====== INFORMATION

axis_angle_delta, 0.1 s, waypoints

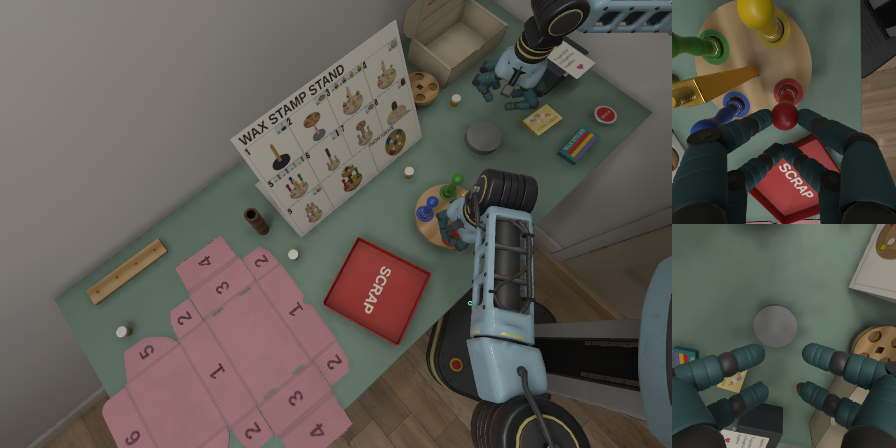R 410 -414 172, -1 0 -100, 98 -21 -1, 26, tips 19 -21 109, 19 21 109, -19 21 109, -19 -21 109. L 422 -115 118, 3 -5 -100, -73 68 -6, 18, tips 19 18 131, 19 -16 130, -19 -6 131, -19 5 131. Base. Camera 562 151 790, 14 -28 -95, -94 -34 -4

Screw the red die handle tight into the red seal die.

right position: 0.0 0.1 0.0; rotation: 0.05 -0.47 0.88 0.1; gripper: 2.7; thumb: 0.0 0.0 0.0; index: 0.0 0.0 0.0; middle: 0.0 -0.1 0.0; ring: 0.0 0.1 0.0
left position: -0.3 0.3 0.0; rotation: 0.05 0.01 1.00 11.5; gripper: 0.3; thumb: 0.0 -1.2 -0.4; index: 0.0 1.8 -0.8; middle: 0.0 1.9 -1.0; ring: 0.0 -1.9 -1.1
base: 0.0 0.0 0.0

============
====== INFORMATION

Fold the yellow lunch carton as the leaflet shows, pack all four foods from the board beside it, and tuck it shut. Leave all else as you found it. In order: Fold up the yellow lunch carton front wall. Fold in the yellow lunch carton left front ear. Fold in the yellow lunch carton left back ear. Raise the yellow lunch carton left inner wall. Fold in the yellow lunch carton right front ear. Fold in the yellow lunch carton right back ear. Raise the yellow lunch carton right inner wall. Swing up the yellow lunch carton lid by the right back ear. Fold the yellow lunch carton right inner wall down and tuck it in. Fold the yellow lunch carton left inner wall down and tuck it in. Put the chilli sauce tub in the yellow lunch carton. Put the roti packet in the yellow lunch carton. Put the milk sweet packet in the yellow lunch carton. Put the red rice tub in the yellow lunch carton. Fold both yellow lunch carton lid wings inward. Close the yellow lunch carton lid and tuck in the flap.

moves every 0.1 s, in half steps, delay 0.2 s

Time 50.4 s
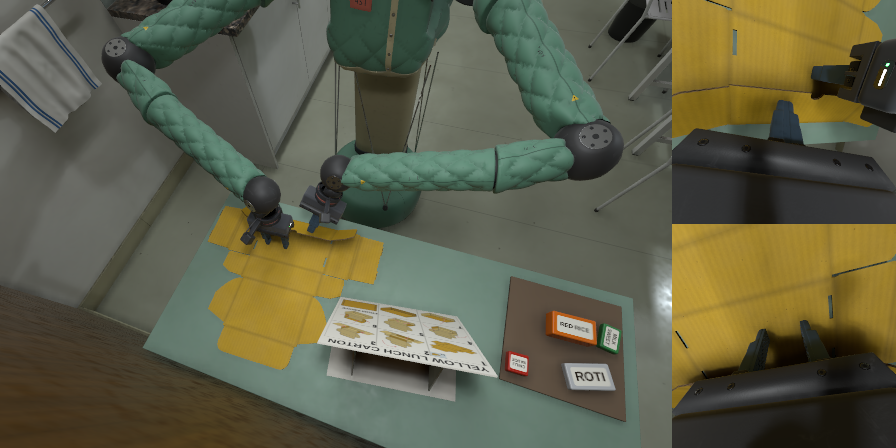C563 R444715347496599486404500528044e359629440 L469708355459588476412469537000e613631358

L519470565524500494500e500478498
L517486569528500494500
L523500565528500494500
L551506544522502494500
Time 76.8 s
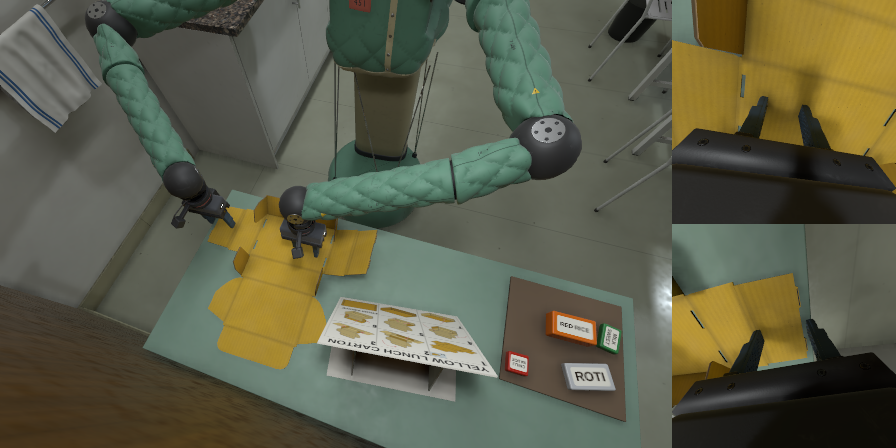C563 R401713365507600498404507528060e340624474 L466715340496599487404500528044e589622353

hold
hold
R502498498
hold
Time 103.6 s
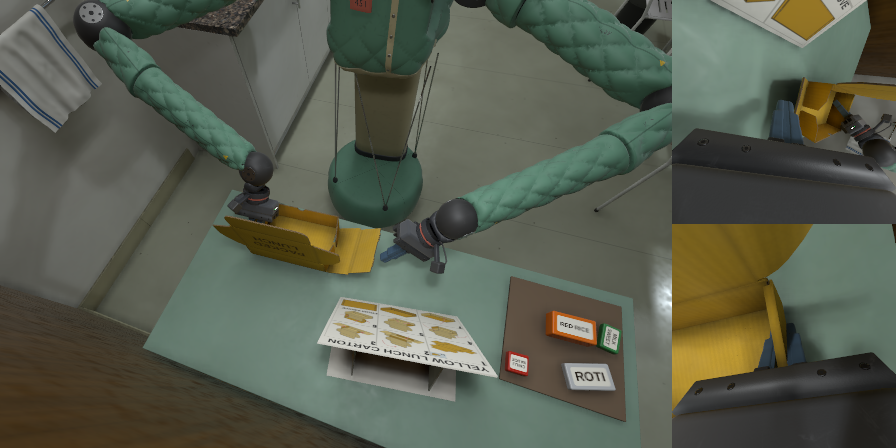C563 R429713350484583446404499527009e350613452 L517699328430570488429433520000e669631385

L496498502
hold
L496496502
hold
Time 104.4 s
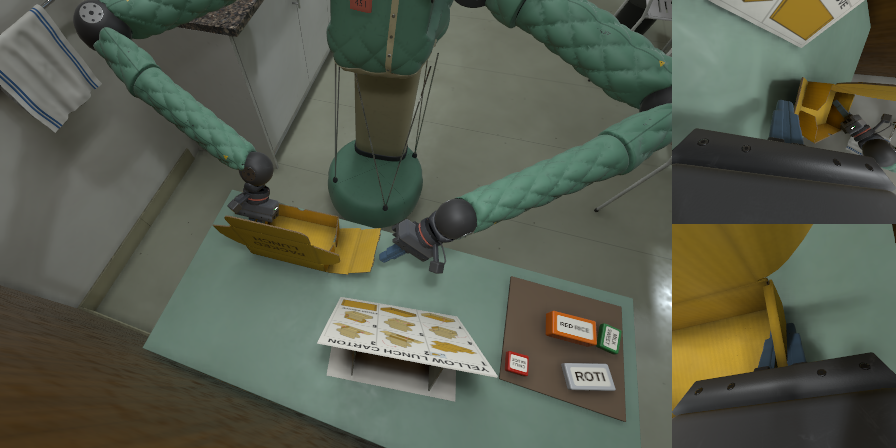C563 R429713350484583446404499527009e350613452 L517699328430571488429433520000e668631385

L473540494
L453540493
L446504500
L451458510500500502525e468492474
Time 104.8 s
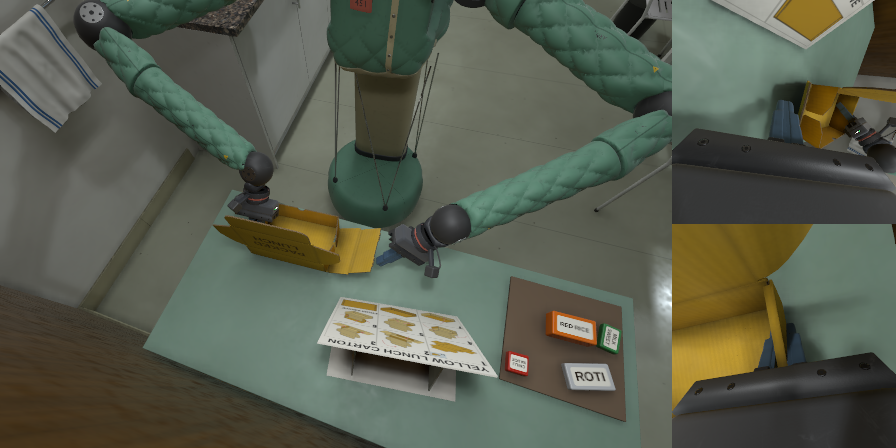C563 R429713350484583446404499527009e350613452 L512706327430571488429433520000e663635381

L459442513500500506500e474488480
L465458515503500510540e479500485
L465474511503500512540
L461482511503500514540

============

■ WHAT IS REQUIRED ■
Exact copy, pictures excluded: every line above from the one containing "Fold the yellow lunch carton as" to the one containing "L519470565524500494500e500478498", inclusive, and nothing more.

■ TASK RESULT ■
Fold the yellow lunch carton as the leaflet shows, pack all four foods from the board beside it, and tuck it shut. Leave all else as you found it. In order: Fold up the yellow lunch carton front wall. Fold in the yellow lunch carton left front ear. Fold in the yellow lunch carton left back ear. Raise the yellow lunch carton left inner wall. Fold in the yellow lunch carton right front ear. Fold in the yellow lunch carton right back ear. Raise the yellow lunch carton right inner wall. Swing up the yellow lunch carton lid by the right back ear. Fold the yellow lunch carton right inner wall down and tuck it in. Fold the yellow lunch carton left inner wall down and tuck it in. Put the chilli sauce tub in the yellow lunch carton. Put the roti packet in the yellow lunch carton. Put the milk sweet packet in the yellow lunch carton. Put the red rice tub in the yellow lunch carton. Fold both yellow lunch carton lid wings inward. Close the yellow lunch carton lid and tuck in the flap.

moves every 0.1 s, in half steps, delay 0.2 s

Time 50.4 s
C563 R444715347496599486404500528044e359629440 L469708355459588476412469537000e613631358

L519470565524500494500e500478498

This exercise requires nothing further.